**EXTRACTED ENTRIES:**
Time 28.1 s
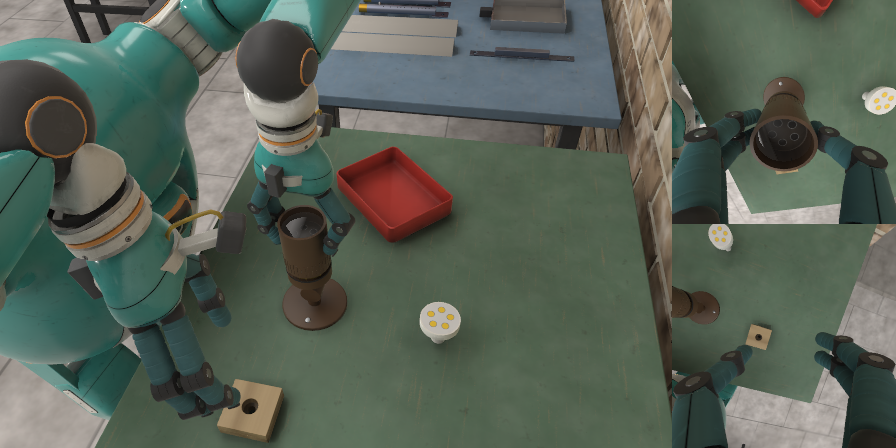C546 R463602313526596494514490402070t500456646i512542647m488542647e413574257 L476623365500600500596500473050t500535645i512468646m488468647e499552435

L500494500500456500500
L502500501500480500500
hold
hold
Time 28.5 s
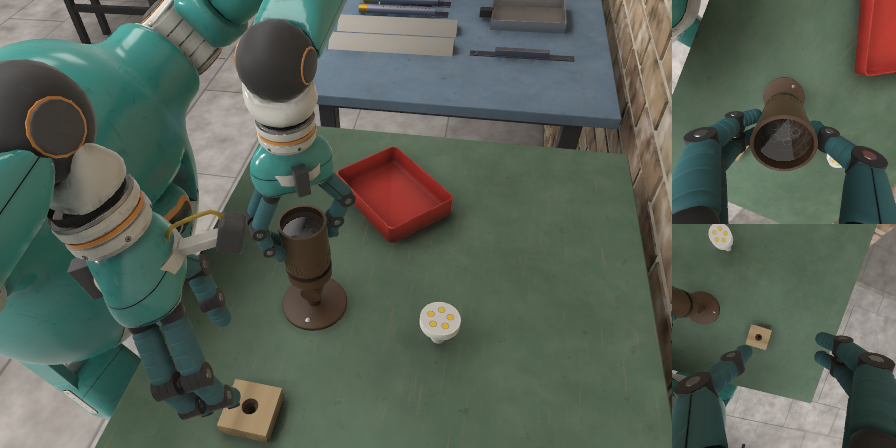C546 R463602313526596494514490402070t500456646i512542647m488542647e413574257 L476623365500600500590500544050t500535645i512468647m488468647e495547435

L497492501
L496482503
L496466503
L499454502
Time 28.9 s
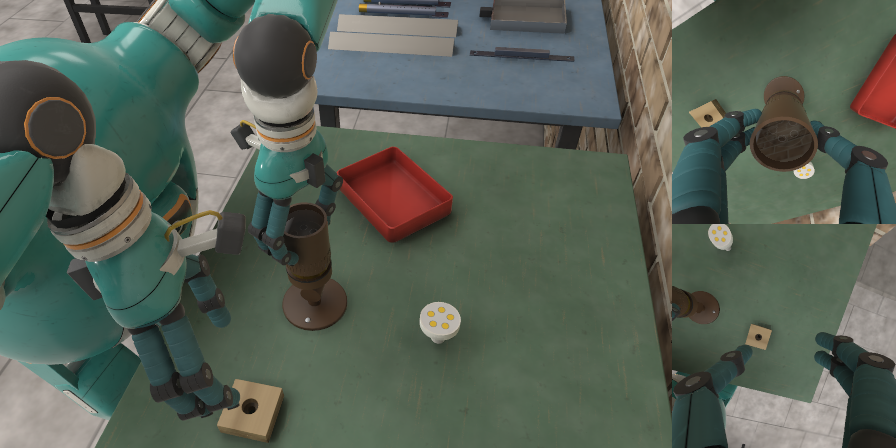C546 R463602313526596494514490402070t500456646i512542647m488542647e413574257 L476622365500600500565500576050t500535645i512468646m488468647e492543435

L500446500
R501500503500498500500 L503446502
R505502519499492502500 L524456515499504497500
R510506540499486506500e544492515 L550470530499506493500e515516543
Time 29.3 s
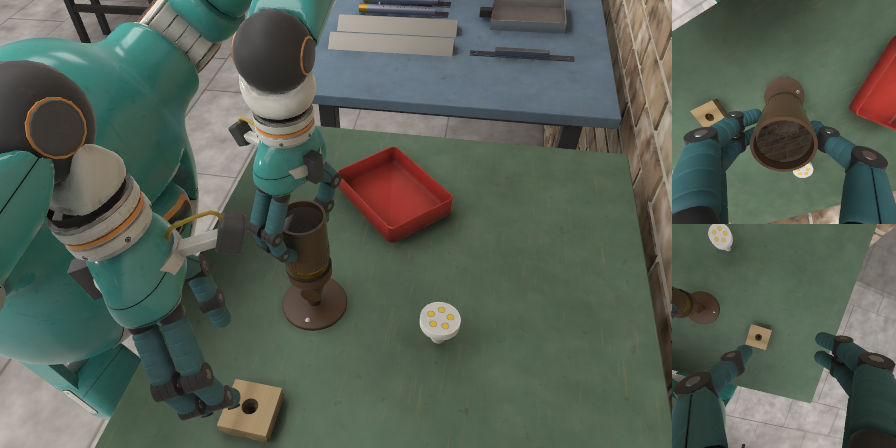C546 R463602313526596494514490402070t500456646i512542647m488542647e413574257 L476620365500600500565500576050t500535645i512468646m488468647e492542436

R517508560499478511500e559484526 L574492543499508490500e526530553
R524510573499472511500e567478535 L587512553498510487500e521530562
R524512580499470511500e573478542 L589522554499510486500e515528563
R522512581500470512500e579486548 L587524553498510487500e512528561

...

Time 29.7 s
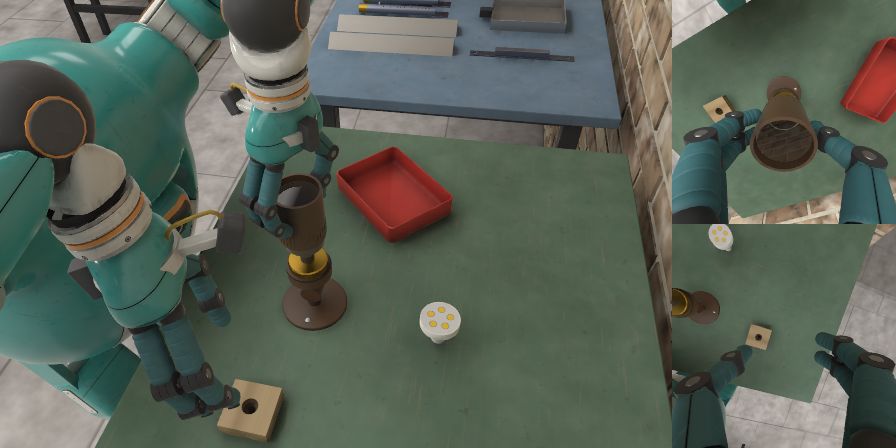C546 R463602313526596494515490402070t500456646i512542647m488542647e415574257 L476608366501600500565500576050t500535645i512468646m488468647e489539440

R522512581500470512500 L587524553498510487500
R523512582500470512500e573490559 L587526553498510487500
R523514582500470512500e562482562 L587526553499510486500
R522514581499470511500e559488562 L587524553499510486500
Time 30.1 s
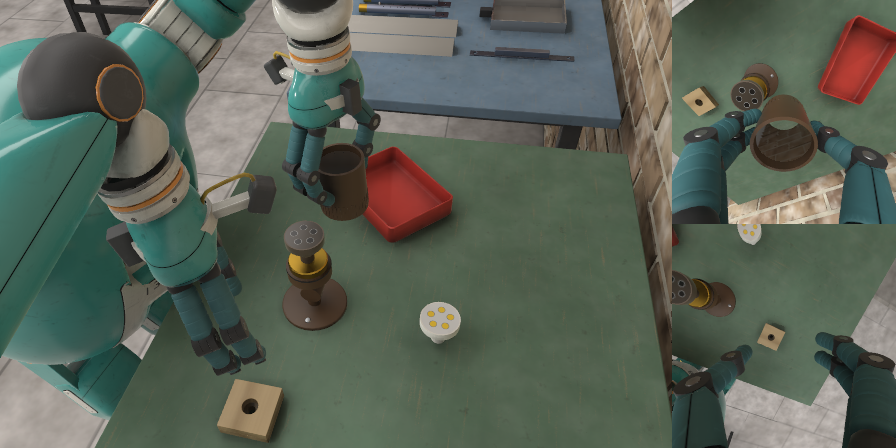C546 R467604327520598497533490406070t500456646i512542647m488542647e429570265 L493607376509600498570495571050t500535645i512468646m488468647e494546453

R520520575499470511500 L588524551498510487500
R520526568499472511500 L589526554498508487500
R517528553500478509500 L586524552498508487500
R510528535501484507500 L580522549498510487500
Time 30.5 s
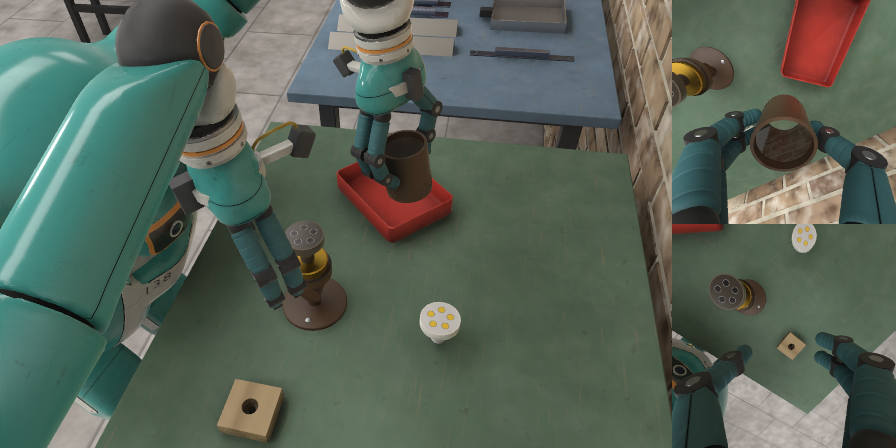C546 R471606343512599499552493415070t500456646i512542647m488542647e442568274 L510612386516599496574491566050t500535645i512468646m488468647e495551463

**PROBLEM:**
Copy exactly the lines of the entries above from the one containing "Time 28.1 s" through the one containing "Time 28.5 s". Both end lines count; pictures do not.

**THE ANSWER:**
Time 28.1 s
C546 R463602313526596494514490402070t500456646i512542647m488542647e413574257 L476623365500600500596500473050t500535645i512468646m488468647e499552435

L500494500500456500500
L502500501500480500500
hold
hold
Time 28.5 s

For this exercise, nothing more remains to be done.